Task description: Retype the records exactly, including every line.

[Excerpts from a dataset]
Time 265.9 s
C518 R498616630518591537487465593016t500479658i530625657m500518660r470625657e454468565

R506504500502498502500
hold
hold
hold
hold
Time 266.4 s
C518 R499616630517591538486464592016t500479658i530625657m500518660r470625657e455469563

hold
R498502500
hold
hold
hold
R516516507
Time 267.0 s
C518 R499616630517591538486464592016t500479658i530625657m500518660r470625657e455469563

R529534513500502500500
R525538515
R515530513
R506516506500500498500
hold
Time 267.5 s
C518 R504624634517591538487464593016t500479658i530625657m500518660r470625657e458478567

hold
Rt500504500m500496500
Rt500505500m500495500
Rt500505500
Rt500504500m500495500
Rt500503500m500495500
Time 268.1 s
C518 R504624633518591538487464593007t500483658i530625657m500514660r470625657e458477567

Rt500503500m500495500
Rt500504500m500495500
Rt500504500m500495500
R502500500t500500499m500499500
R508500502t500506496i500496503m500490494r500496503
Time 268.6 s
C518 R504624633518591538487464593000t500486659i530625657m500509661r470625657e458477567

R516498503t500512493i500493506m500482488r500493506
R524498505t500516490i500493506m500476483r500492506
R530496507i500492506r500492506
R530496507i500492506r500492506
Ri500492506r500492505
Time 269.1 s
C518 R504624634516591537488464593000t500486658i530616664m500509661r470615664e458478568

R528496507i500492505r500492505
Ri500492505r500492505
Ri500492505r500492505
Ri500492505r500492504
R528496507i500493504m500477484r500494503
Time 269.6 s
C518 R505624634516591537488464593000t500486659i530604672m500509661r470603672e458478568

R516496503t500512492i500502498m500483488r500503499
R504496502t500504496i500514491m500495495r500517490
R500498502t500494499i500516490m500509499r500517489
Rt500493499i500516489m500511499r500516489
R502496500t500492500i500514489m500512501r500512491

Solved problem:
Time 265.9 s
C518 R498616630518591537487465593016t500479658i530625657m500518660r470625657e454468565

R506504500502498502500
hold
hold
hold
hold
Time 266.4 s
C518 R499616630517591538486464592016t500479658i530625657m500518660r470625657e455469563

hold
R498502500
hold
hold
hold
R516516507
Time 267.0 s
C518 R499616630517591538486464592016t500479658i530625657m500518660r470625657e455469563

R529534513500502500500
R525538515
R515530513
R506516506500500498500
hold
Time 267.5 s
C518 R504624634517591538487464593016t500479658i530625657m500518660r470625657e458478567

hold
Rt500504500m500496500
Rt500505500m500495500
Rt500505500
Rt500504500m500495500
Rt500503500m500495500
Time 268.1 s
C518 R504624633518591538487464593007t500483658i530625657m500514660r470625657e458477567

Rt500503500m500495500
Rt500504500m500495500
Rt500504500m500495500
R502500500t500500499m500499500
R508500502t500506496i500496503m500490494r500496503
Time 268.6 s
C518 R504624633518591538487464593000t500486659i530625657m500509661r470625657e458477567

R516498503t500512493i500493506m500482488r500493506
R524498505t500516490i500493506m500476483r500492506
R530496507i500492506r500492506
R530496507i500492506r500492506
Ri500492506r500492505
Time 269.1 s
C518 R504624634516591537488464593000t500486658i530616664m500509661r470615664e458478568

R528496507i500492505r500492505
Ri500492505r500492505
Ri500492505r500492505
Ri500492505r500492504
R528496507i500493504m500477484r500494503
Time 269.6 s
C518 R505624634516591537488464593000t500486659i530604672m500509661r470603672e458478568

R516496503t500512492i500502498m500483488r500503499
R504496502t500504496i500514491m500495495r500517490
R500498502t500494499i500516490m500509499r500517489
Rt500493499i500516489m500511499r500516489
R502496500t500492500i500514489m500512501r500512491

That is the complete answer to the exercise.